The rioters and the social class to which they mainly belong thus have genuine reason to feel aggrieved, but that reason is not one that they often cite. In the name of equality and redistributionism, the state has provided them with an expensive education that is nearly useless, thanks to the implementation of pedagogical theories from whose practical effects the better-off and better-educated parents are, to some extent, able to protect their children; entrapped them in de facto prisons; and driven up the cost of their labor so far by means of welfare subsidy that it is worth no one’s while to employ it. At the same time, their minds have been filled with notions of entitlement that can only breed resentment.

The state has failed these Britons in one other respect, perhaps the most significant in helping to explain the riots: it has not repressed their propensity to crime. It has given criminally inclined Britons the (correct) impression of impunity. Consider that the British police catch the culprit of just one robbery in 12 and that just one in eight convicted robbers goes to prison in the U.K. Since the number of robberies is much greater than the number of robbers—each robber tends to commit many such crimes—failure to imprison robbers, and to do so for a long time, is in effect to grant the state’s imprimatur to robbery.

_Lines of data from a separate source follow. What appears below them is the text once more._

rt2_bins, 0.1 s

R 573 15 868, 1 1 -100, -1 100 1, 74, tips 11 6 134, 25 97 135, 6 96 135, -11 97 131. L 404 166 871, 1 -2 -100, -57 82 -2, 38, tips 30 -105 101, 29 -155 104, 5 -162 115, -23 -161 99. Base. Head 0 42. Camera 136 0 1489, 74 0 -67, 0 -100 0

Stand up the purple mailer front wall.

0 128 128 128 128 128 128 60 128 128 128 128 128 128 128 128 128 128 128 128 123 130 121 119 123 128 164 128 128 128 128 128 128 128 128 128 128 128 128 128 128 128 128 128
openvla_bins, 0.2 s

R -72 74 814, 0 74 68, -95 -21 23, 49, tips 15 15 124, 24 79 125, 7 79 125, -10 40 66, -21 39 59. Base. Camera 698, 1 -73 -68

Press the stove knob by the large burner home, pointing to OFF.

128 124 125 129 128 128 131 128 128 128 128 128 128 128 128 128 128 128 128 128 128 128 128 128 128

When one bears in mind that leniency is shown toward criminals who have committed other serious offenses as well, it is no surprise that the young and criminally inclined should believe in their own impunity. They may not be able to do arithmetic, but they can certainly recognize long odds when they see them. They know, too, that they have respectable society on the run when successive lord chief justices have complained that too many Britons are sent to prison and that such sentences should not be administered to first-time burglars (meaning, of course, the first time that they get caught, not the first time that they burgle, a distinction that seems to have escaped their lordships). It would not be too much to say that recent lord chief justices of England are a major cause of the riots.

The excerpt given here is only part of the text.